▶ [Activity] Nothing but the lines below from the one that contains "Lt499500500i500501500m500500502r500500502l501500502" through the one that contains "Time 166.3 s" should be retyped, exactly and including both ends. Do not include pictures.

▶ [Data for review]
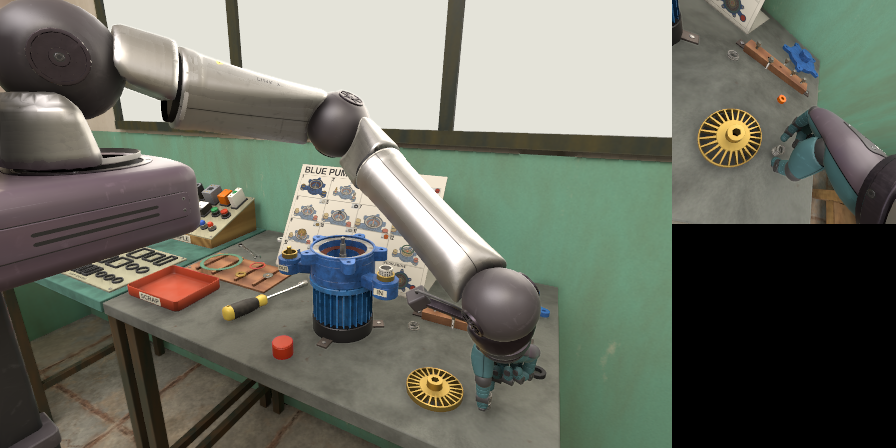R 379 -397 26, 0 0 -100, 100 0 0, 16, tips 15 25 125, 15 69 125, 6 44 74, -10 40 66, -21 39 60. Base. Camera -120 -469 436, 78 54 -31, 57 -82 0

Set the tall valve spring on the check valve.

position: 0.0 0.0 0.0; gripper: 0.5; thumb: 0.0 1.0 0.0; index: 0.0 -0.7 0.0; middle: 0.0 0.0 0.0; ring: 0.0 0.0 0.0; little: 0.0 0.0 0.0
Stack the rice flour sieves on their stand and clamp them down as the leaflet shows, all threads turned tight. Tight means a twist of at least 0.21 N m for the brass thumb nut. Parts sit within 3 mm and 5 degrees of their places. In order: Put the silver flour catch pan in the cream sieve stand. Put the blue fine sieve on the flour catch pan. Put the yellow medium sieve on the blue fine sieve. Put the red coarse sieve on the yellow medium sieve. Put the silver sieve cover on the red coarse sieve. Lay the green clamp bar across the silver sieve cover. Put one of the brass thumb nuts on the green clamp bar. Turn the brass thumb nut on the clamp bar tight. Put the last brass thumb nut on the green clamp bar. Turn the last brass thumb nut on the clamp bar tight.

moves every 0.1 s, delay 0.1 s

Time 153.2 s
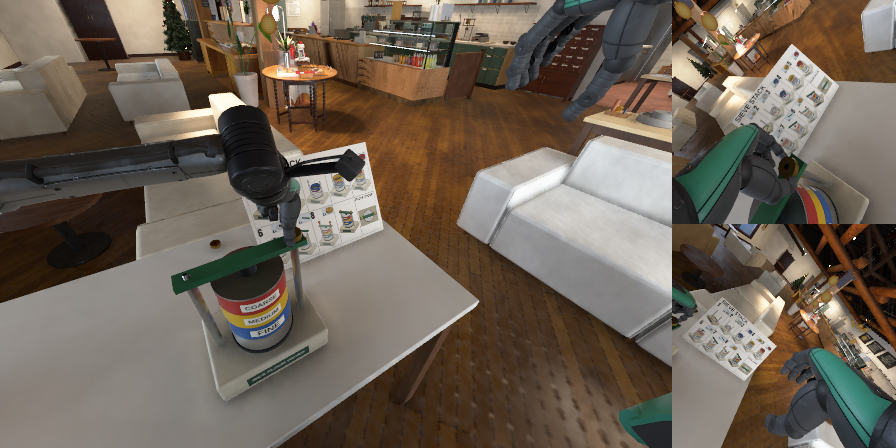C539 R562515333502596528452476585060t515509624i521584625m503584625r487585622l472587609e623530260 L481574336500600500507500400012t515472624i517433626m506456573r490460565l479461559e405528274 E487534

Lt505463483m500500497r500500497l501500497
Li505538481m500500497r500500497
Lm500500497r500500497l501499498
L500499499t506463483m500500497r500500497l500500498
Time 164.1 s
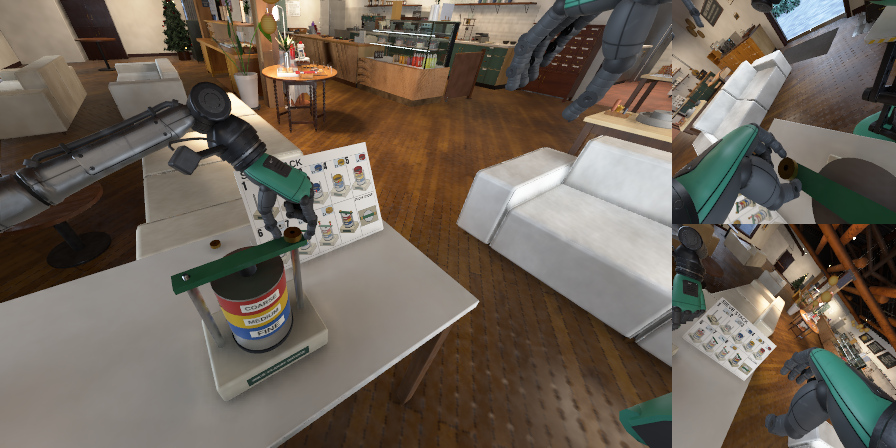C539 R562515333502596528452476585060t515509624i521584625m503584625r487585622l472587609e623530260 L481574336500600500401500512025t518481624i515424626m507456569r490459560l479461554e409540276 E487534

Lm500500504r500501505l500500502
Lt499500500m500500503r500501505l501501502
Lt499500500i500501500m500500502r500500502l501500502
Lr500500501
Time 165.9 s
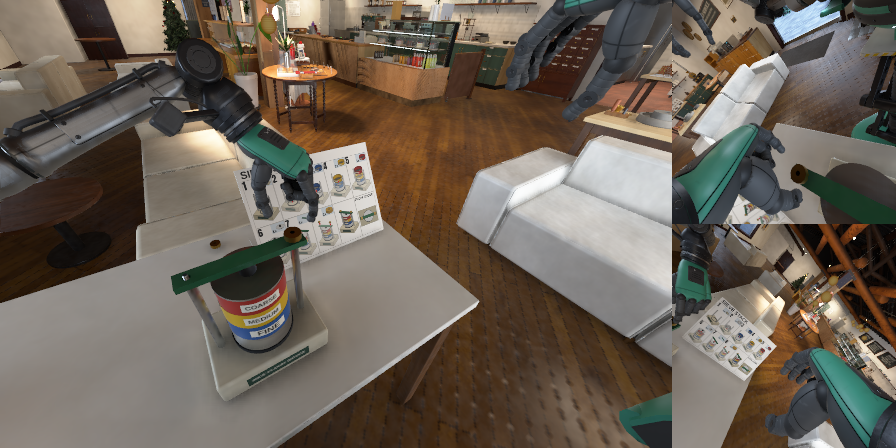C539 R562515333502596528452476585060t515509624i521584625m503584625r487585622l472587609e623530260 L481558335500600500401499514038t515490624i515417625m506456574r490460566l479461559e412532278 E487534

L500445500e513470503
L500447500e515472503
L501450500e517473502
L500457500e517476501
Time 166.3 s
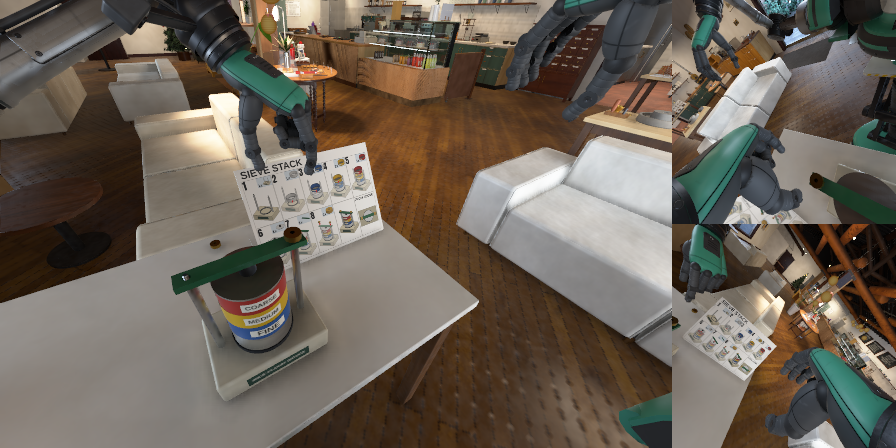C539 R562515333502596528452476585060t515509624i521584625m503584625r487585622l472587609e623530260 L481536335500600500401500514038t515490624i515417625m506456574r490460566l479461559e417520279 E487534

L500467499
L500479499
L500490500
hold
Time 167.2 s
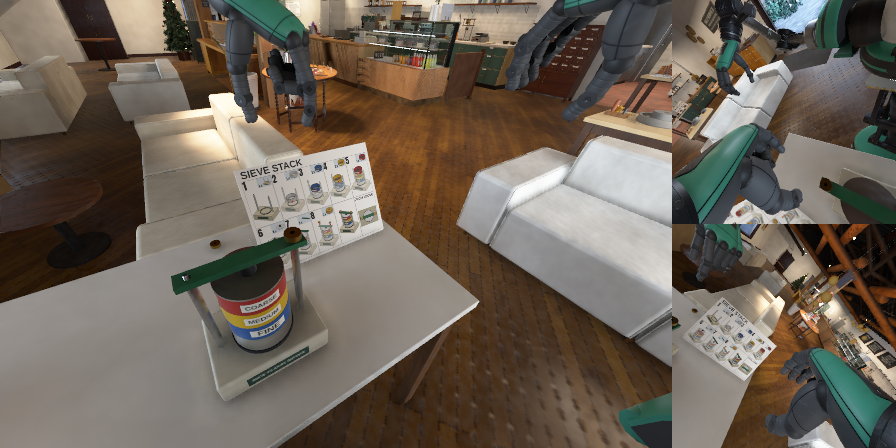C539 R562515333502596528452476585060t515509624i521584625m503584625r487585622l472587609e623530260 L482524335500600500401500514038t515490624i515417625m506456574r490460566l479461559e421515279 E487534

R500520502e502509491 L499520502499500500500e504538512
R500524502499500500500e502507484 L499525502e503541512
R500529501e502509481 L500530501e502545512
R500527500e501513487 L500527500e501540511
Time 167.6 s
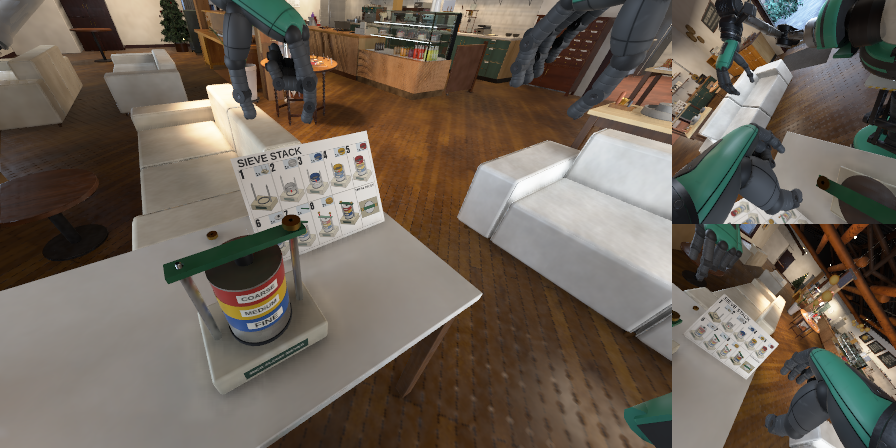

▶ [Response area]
Lt499500500i500501500m500500502r500500502l501500502
Lr500500501
Time 165.9 s
C539 R562515333502596528452476585060t515509624i521584625m503584625r487585622l472587609e623530260 L481558335500600500401499514038t515490624i515417625m506456574r490460566l479461559e412532278 E487534

L500445500e513470503
L500447500e515472503
L501450500e517473502
L500457500e517476501
Time 166.3 s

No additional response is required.